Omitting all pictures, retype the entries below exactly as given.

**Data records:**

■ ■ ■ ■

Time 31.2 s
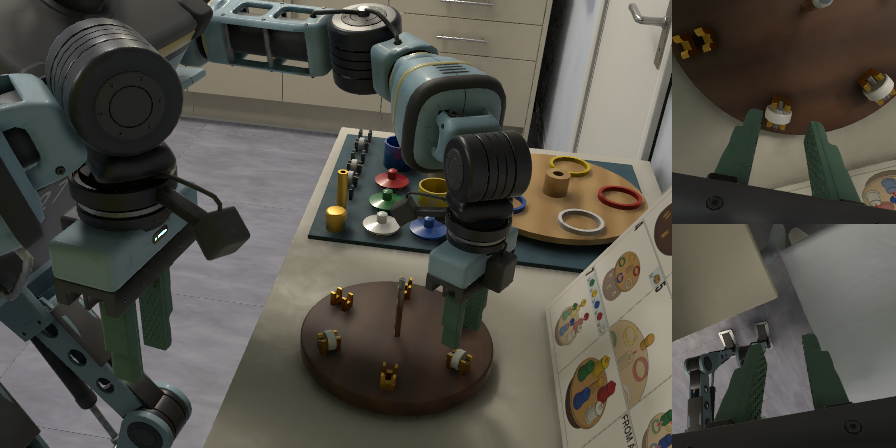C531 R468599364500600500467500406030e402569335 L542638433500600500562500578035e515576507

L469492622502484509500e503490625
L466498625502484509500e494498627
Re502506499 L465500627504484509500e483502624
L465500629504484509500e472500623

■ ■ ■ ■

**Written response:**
Time 31.2 s
C531 R468599364500600500467500406030e402569335 L542638433500600500562500578035e515576507

L469492622502484509500e503490625
L466498625502484509500e494498627
Re502506499 L465500627504484509500e483502624
L465500629504484509500e472500623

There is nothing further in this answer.